China is upending the global plastics market. The world’s biggest user of scrap has stopped accepting shiploads of other countries’ plastic trash as it phases in a new ban. That’s bad news for the recycling industry, as China has been a major consumer of salvaged materials it processes into resin that ends up in pipe, carpets, bottles and other cogs of modern life.

China has begun buying brand new plastic to replace all the recycled scrap — and that’s great news for U.S. chemical makers such as DowDuPont Inc., which are rushing to find markets for millions of tons of new production amid an industry investment binge. U.S. exports of one common plastic are expected to quintuple by 2020.

“It’s a good time to be bringing on some new assets,” Mark Lashier, Chief Executive Officer of Chevron Phillips Chemical Co., said in an interview last month as he marked the opening of two polyethylene plants in Old Ocean, Texas. “If you pull recycled plastic out, that market demand is going to increase.”

China is undoing decades of effort that built a massive scrap recycling industry — the cheapest way to produce plastic products for its growing economy. The country accounted for 51 percent of the world’s plastic scrap imports last year, with the biggest contribution coming from the U.S., according to the Institute of Scrap Recycling Industries, an international trade group.

Supply Shift

Now China is changing course, telling the World Trade Organization in July that it will stop accepting imports of used plastics and paper by Jan. 1 as the nation takes steps to clean up its industrial pollution.

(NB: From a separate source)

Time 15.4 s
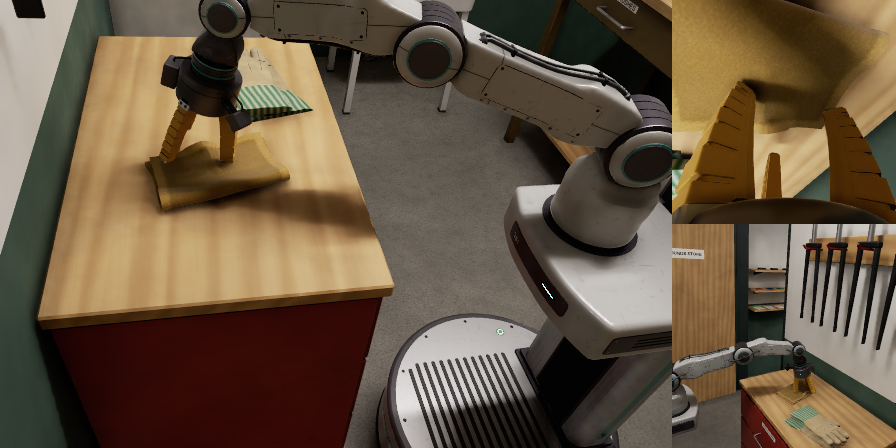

The China ban could shift about 2 percent of global polyethylene plastics supply from recycled to new material, Vincent Andrews, an analyst at Morgan Stanley, said in a Nov. 30 report. The country has already halved its purchases of scrap polyethylene from a 2014 peak, he said.

The U.S. is the only country in a position to quickly fill the gap, said Jonas Oxgaard, an analyst at Sanford C. Bernstein & Co.

That’s because the U.S. has become the cheapest place in the world to make plastic, thanks to a fracking boom that’s created a glut of natural gas, the main feedstock for manufacturing. Taking advantage of low gas prices, chemical producers have invested an unprecedented $185 billion to build new capacity in the U.S., according to the American Chemistry Council, an industry group.

Natural gas prices at $3.50 per million British thermal units would be about $20 a barrel on an oil equivalent basis, Royal Dutch Shell Plc said during an investor briefing on Oct. 13. West Texas Intermediate crude futures traded at $57.40 a barrel at 5:04 p.m. Singapore time.